Dish Network has struck back against Sprint claims that the company's offer for Clearwire falls afoul of Delware law and the Clearwire Equityholders’ Agreement.
Sprint has claimed that in the U.S. satellite provider's offer to try and acquire high speed Internet service provider Clearwire for its spectrum resources and subscribers, the company violates Delaware state law. A memo sent to shareholders sid that Dish's proposal would give the company specific governance rights without Sprint stockholder approval, which in turn is illegal and tramples on the existing Equityholders’ Agreement (EHA).
As a result, Sprint says the bid is not "actionable," and the carrier will not vote in its favor or waive shareholder rights.
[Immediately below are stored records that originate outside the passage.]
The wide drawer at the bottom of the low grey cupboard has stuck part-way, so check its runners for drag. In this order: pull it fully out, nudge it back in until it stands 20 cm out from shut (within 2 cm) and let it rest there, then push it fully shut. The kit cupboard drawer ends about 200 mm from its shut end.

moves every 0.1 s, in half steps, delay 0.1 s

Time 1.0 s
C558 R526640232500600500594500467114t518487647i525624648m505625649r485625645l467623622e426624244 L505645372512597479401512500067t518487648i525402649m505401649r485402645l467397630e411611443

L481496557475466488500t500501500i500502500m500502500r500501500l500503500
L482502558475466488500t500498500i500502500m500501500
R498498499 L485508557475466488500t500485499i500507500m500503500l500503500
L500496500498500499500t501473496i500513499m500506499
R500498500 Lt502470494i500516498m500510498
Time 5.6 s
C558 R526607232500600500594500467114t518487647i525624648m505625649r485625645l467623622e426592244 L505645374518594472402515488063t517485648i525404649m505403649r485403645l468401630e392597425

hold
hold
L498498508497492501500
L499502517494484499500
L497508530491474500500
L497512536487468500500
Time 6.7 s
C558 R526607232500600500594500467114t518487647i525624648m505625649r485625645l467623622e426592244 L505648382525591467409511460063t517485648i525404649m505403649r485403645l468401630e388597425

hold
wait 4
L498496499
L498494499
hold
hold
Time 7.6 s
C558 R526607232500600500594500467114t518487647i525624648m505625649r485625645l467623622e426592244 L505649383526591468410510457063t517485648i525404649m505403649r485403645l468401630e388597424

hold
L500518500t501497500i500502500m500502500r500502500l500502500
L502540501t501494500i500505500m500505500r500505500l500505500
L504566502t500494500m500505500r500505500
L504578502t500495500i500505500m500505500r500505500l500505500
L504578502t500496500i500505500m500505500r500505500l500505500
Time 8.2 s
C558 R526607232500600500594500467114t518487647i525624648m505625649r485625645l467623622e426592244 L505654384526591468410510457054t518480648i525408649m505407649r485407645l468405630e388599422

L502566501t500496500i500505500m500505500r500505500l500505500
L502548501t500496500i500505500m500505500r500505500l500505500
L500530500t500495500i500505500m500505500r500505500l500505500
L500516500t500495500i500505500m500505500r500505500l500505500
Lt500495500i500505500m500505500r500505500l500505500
In a letter addressed to Clearwire Chairman John Stanton, Dish Chairman Charlie Ergen wanted to set the record straight. In order to limit the damage such a claim may cause in relation to other shareholders in Sprint, Ergen said that such accusations are "incorrect and misleading," commenting:
"In light of recent public statements made by Sprint about the Dish proposal that we believe are incorrect and misleading to Clearwire stockholders in several material respects, it is important that we correct the record regarding the Dish proposal We remain confident that the DISH proposal is both actionable and clearly superior to the proposed Sprint merger.
More importantly, it also provides a meaningful alternative to the significant group of your minority stockholders that remain opposed to the Sprint merger while providing a clear path for Clearwire to become a self-sustaining company. We trust that your board of directors and special committee will act to correct the record promptly.
Sprint has proposed a deal worth $3.40 a share to take over the remaining 49 percent of Cleawire the company does not already own. However, Dish has upped its game, enticing shareholders with $4.40 a share, which values the firm at $6.5 billion and is a 29 percent premium on Sprint's deal.